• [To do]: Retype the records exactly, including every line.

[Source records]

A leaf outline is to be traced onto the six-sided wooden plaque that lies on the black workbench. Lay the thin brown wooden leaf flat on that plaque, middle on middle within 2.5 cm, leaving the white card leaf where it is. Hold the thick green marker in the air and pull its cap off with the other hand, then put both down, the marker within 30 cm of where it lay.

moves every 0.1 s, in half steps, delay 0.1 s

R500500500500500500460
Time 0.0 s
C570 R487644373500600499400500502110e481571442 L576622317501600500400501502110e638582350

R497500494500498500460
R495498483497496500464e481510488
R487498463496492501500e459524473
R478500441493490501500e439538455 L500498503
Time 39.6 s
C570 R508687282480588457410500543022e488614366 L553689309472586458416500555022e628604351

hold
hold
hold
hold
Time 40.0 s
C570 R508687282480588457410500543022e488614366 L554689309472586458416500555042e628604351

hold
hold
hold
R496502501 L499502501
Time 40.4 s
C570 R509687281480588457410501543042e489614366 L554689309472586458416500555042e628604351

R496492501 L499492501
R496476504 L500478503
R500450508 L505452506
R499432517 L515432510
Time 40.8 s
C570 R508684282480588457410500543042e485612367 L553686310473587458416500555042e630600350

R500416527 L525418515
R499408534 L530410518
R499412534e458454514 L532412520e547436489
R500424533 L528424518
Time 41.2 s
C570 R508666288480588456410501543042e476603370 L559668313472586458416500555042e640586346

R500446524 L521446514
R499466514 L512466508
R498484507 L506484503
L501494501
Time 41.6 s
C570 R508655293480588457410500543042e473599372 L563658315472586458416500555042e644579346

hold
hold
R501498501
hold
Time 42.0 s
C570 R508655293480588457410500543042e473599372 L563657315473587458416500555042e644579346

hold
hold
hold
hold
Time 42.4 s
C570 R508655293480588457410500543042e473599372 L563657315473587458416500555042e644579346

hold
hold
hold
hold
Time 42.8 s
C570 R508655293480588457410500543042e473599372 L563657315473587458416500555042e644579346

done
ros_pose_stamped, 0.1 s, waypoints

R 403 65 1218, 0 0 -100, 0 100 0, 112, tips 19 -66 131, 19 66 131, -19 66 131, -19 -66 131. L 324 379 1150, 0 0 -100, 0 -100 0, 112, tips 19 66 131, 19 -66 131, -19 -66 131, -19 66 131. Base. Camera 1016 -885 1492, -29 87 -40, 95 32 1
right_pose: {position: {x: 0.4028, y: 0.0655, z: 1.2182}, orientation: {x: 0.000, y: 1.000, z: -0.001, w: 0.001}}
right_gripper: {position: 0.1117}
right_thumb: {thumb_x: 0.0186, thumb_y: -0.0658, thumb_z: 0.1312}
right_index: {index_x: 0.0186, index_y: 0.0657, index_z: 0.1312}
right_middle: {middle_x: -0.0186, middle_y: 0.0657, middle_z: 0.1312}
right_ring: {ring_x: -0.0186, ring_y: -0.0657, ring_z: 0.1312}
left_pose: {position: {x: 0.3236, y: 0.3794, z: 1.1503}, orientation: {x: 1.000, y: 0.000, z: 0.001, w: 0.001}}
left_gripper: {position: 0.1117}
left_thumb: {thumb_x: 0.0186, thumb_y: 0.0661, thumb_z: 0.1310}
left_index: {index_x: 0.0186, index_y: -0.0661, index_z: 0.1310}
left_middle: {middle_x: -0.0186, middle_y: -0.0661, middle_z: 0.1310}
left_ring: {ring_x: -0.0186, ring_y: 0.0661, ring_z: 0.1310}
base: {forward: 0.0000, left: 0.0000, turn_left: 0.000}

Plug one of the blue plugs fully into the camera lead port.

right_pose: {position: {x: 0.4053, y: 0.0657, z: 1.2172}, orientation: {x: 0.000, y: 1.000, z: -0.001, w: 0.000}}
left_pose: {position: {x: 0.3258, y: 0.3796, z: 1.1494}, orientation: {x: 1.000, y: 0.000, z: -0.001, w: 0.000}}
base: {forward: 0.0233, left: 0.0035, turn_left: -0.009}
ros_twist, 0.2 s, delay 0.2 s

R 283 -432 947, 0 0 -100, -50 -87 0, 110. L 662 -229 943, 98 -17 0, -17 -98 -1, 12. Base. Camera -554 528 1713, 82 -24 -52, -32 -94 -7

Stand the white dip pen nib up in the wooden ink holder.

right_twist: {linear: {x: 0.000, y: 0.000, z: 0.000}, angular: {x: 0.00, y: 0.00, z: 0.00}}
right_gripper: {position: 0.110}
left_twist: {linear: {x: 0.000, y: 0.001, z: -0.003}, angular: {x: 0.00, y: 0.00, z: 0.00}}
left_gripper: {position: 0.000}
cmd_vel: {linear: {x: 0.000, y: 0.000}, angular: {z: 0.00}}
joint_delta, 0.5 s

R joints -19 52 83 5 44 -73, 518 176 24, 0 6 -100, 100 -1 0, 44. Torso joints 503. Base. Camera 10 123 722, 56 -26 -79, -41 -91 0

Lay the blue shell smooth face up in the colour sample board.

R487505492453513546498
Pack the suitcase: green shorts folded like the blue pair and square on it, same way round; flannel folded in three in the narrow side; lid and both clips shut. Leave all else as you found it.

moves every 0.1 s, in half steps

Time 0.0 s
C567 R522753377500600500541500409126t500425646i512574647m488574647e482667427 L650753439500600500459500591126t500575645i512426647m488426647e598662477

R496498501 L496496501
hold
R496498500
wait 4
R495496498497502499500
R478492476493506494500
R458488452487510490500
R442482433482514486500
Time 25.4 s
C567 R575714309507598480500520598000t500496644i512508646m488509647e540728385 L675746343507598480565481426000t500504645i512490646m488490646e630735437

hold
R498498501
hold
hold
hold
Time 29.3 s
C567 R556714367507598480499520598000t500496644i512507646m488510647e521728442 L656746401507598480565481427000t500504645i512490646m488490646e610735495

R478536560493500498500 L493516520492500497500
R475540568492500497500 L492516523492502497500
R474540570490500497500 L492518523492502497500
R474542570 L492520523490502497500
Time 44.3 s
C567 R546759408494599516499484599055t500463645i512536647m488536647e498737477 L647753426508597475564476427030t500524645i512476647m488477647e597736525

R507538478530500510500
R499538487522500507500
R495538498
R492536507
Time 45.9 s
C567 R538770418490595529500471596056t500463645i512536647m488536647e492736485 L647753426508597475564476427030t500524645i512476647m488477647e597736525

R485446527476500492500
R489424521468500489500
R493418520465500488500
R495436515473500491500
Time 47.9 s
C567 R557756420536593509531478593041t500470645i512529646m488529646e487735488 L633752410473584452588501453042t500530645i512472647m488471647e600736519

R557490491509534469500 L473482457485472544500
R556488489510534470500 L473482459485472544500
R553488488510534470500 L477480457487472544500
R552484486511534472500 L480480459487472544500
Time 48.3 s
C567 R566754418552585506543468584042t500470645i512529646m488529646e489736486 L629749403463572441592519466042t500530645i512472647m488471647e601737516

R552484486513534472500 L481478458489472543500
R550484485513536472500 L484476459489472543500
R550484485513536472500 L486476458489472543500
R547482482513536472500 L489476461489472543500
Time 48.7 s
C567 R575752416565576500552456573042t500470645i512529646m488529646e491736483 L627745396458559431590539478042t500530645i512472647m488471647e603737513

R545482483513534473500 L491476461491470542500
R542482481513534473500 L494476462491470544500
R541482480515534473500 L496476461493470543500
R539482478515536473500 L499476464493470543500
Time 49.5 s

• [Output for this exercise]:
A leaf outline is to be traced onto the six-sided wooden plaque that lies on the black workbench. Lay the thin brown wooden leaf flat on that plaque, middle on middle within 2.5 cm, leaving the white card leaf where it is. Hold the thick green marker in the air and pull its cap off with the other hand, then put both down, the marker within 30 cm of where it lay.

moves every 0.1 s, in half steps, delay 0.1 s

R500500500500500500460
Time 0.0 s
C570 R487644373500600499400500502110e481571442 L576622317501600500400501502110e638582350

R497500494500498500460
R495498483497496500464e481510488
R487498463496492501500e459524473
R478500441493490501500e439538455 L500498503
Time 39.6 s
C570 R508687282480588457410500543022e488614366 L553689309472586458416500555022e628604351

hold
hold
hold
hold
Time 40.0 s
C570 R508687282480588457410500543022e488614366 L554689309472586458416500555042e628604351

hold
hold
hold
R496502501 L499502501
Time 40.4 s
C570 R509687281480588457410501543042e489614366 L554689309472586458416500555042e628604351

R496492501 L499492501
R496476504 L500478503
R500450508 L505452506
R499432517 L515432510
Time 40.8 s
C570 R508684282480588457410500543042e485612367 L553686310473587458416500555042e630600350

R500416527 L525418515
R499408534 L530410518
R499412534e458454514 L532412520e547436489
R500424533 L528424518
Time 41.2 s
C570 R508666288480588456410501543042e476603370 L559668313472586458416500555042e640586346

R500446524 L521446514
R499466514 L512466508
R498484507 L506484503
L501494501
Time 41.6 s
C570 R508655293480588457410500543042e473599372 L563658315472586458416500555042e644579346

hold
hold
R501498501
hold
Time 42.0 s
C570 R508655293480588457410500543042e473599372 L563657315473587458416500555042e644579346

hold
hold
hold
hold
Time 42.4 s
C570 R508655293480588457410500543042e473599372 L563657315473587458416500555042e644579346

hold
hold
hold
hold
Time 42.8 s
C570 R508655293480588457410500543042e473599372 L563657315473587458416500555042e644579346

done
ros_pose_stamped, 0.1 s, waypoints

R 403 65 1218, 0 0 -100, 0 100 0, 112, tips 19 -66 131, 19 66 131, -19 66 131, -19 -66 131. L 324 379 1150, 0 0 -100, 0 -100 0, 112, tips 19 66 131, 19 -66 131, -19 -66 131, -19 66 131. Base. Camera 1016 -885 1492, -29 87 -40, 95 32 1
right_pose: {position: {x: 0.4028, y: 0.0655, z: 1.2182}, orientation: {x: 0.000, y: 1.000, z: -0.001, w: 0.001}}
right_gripper: {position: 0.1117}
right_thumb: {thumb_x: 0.0186, thumb_y: -0.0658, thumb_z: 0.1312}
right_index: {index_x: 0.0186, index_y: 0.0657, index_z: 0.1312}
right_middle: {middle_x: -0.0186, middle_y: 0.0657, middle_z: 0.1312}
right_ring: {ring_x: -0.0186, ring_y: -0.0657, ring_z: 0.1312}
left_pose: {position: {x: 0.3236, y: 0.3794, z: 1.1503}, orientation: {x: 1.000, y: 0.000, z: 0.001, w: 0.001}}
left_gripper: {position: 0.1117}
left_thumb: {thumb_x: 0.0186, thumb_y: 0.0661, thumb_z: 0.1310}
left_index: {index_x: 0.0186, index_y: -0.0661, index_z: 0.1310}
left_middle: {middle_x: -0.0186, middle_y: -0.0661, middle_z: 0.1310}
left_ring: {ring_x: -0.0186, ring_y: 0.0661, ring_z: 0.1310}
base: {forward: 0.0000, left: 0.0000, turn_left: 0.000}

Plug one of the blue plugs fully into the camera lead port.

right_pose: {position: {x: 0.4053, y: 0.0657, z: 1.2172}, orientation: {x: 0.000, y: 1.000, z: -0.001, w: 0.000}}
left_pose: {position: {x: 0.3258, y: 0.3796, z: 1.1494}, orientation: {x: 1.000, y: 0.000, z: -0.001, w: 0.000}}
base: {forward: 0.0233, left: 0.0035, turn_left: -0.009}
ros_twist, 0.2 s, delay 0.2 s

R 283 -432 947, 0 0 -100, -50 -87 0, 110. L 662 -229 943, 98 -17 0, -17 -98 -1, 12. Base. Camera -554 528 1713, 82 -24 -52, -32 -94 -7

Stand the white dip pen nib up in the wooden ink holder.

right_twist: {linear: {x: 0.000, y: 0.000, z: 0.000}, angular: {x: 0.00, y: 0.00, z: 0.00}}
right_gripper: {position: 0.110}
left_twist: {linear: {x: 0.000, y: 0.001, z: -0.003}, angular: {x: 0.00, y: 0.00, z: 0.00}}
left_gripper: {position: 0.000}
cmd_vel: {linear: {x: 0.000, y: 0.000}, angular: {z: 0.00}}
joint_delta, 0.5 s

R joints -19 52 83 5 44 -73, 518 176 24, 0 6 -100, 100 -1 0, 44. Torso joints 503. Base. Camera 10 123 722, 56 -26 -79, -41 -91 0

Lay the blue shell smooth face up in the colour sample board.

R487505492453513546498
Pack the suitcase: green shorts folded like the blue pair and square on it, same way round; flannel folded in three in the narrow side; lid and both clips shut. Leave all else as you found it.

moves every 0.1 s, in half steps

Time 0.0 s
C567 R522753377500600500541500409126t500425646i512574647m488574647e482667427 L650753439500600500459500591126t500575645i512426647m488426647e598662477

R496498501 L496496501
hold
R496498500
wait 4
R495496498497502499500
R478492476493506494500
R458488452487510490500
R442482433482514486500
Time 25.4 s
C567 R575714309507598480500520598000t500496644i512508646m488509647e540728385 L675746343507598480565481426000t500504645i512490646m488490646e630735437

hold
R498498501
hold
hold
hold
Time 29.3 s
C567 R556714367507598480499520598000t500496644i512507646m488510647e521728442 L656746401507598480565481427000t500504645i512490646m488490646e610735495

R478536560493500498500 L493516520492500497500
R475540568492500497500 L492516523492502497500
R474540570490500497500 L492518523492502497500
R474542570 L492520523490502497500
Time 44.3 s
C567 R546759408494599516499484599055t500463645i512536647m488536647e498737477 L647753426508597475564476427030t500524645i512476647m488477647e597736525

R507538478530500510500
R499538487522500507500
R495538498
R492536507
Time 45.9 s
C567 R538770418490595529500471596056t500463645i512536647m488536647e492736485 L647753426508597475564476427030t500524645i512476647m488477647e597736525

R485446527476500492500
R489424521468500489500
R493418520465500488500
R495436515473500491500
Time 47.9 s
C567 R557756420536593509531478593041t500470645i512529646m488529646e487735488 L633752410473584452588501453042t500530645i512472647m488471647e600736519

R557490491509534469500 L473482457485472544500
R556488489510534470500 L473482459485472544500
R553488488510534470500 L477480457487472544500
R552484486511534472500 L480480459487472544500
Time 48.3 s
C567 R566754418552585506543468584042t500470645i512529646m488529646e489736486 L629749403463572441592519466042t500530645i512472647m488471647e601737516

R552484486513534472500 L481478458489472543500
R550484485513536472500 L484476459489472543500
R550484485513536472500 L486476458489472543500
R547482482513536472500 L489476461489472543500
Time 48.7 s
C567 R575752416565576500552456573042t500470645i512529646m488529646e491736483 L627745396458559431590539478042t500530645i512472647m488471647e603737513

R545482483513534473500 L491476461491470542500
R542482481513534473500 L494476462491470544500
R541482480515534473500 L496476461493470543500
R539482478515536473500 L499476464493470543500
Time 49.5 s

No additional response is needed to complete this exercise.